Comprar una put no es lo mismo que vender una put
La diferencia cambia por completo el riesgo:
| Posición | Qué ocurre | Riesgo principal |
|---|---|---|
| Comprar una put | Pagas una prima y obtienes el derecho a vender | Perder la prima y los costes asociados |
| Vender una put | Cobras la prima y asumes la obligación de comprar | Tener que comprar el subyacente muy por encima de su precio de mercado |
En una put comprada de forma aislada, la pérdida máxima de la propia opción es la prima pagada. El documento de información de MEFF sobre una put comprada también advierte de que puede perderse la totalidad de la cantidad invertida en la opción y de que se trata de un producto destinado a usuarios con conocimientos o experiencia en derivados.
Consejo práctico: si todavía confundes comprar una put con venderla, no operes con dinero real. El comprador tiene un derecho; el vendedor asume una obligación.
¿Dónde se pueden operar opciones de venta desde España?
Necesitas un broker que dé acceso a opciones reales sobre los mercados y activos que te interesen. No todas las plataformas ofrecen los mismos contratos, y conviene revisar costes, mercados disponibles, liquidez, cambio de divisa y requisitos para operar productos complejos.
Puedes comparar alternativas en nuestra selección de mejores brokers de opciones.
Para un inversor con experiencia que quiere operar opciones listadas desde España, DEGIRO es nuestra opción principal. Nos parece especialmente interesante para este perfil porque permite acceder a opciones dentro de una plataforma con diferentes mercados e instrumentos. Puedes consultar DEGIRO desde aquí.
Eso no significa que sea adecuado para un principiante. DEGIRO indica que para operar con productos complejos como las opciones es necesario disponer de un perfil Active o Trader y cumplir requisitos y comprobaciones adicionales.
Finantres puede recibir una compensación si contratas a través de nuestros enlaces, sin coste adicional para ti. Nuestro criterio sigue siendo el mismo: primero entiende el producto y después elige plataforma.
Riesgos que debes entender antes de comprar una put
Que la pérdida de una put comprada esté limitada a la prima no significa que sea un producto de bajo riesgo. Puedes perder el 100 % de lo que pagaste por la opción, además de los costes asociados.
También debes vigilar:
- El paso del tiempo: puede reducir el valor de la opción a medida que se acerca el vencimiento.
- La volatilidad: una variación de la volatilidad implícita puede mover el precio de la put aunque el subyacente apenas cambie.
- El spread y la liquidez: pueden encarecer la entrada y la salida.
- El tamaño del contrato: antes de operar, comprueba cuántas unidades representa realmente una opción.
- La divisa: si operas contratos denominados en monedas distintas del euro, puede existir riesgo de cambio.
Y recuerda una cosa especialmente importante: comprar una put y vender una put no tienen el mismo perfil de riesgo.
Si obtienes ganancias o pérdidas con estas operaciones, su tratamiento tributario dependerá del producto y de tu situación. Para no convertir esta explicación en una guía fiscal, puedes consultar nuestra página específica sobre la fiscalidad de las opciones en España.
Conclusión
Una opción de venta o put te da el derecho a vender un activo a un precio previamente acordado. Puede utilizarse para posicionarte ante una caída o para proteger una inversión, pero ese derecho tiene un coste: la prima.

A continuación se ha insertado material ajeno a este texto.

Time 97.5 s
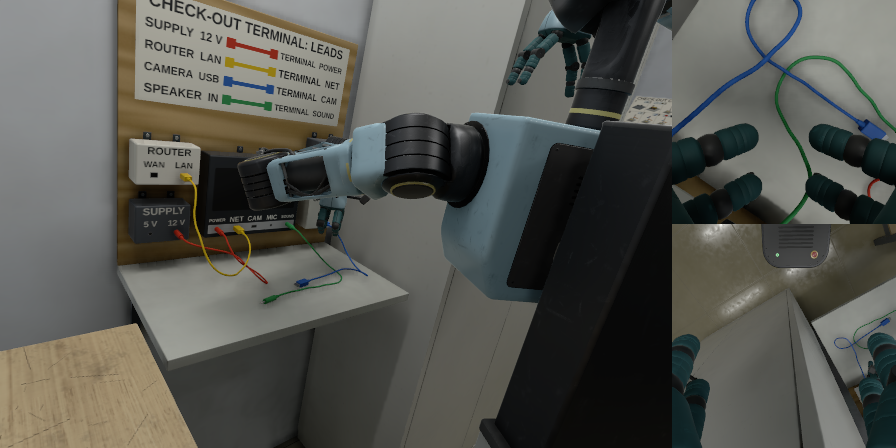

Antes de operar, deberías poder responder sin dudas a cuatro preguntas: cuál es el strike, cuánto pagas de prima, cuándo vence la opción y cuánto puedes perder.
Si todavía no tienes claras esas cuatro piezas, seguir aprendiendo antes de operar con dinero real es una decisión mucho más sensata que lanzarte únicamente porque esperas que un activo vaya a caer.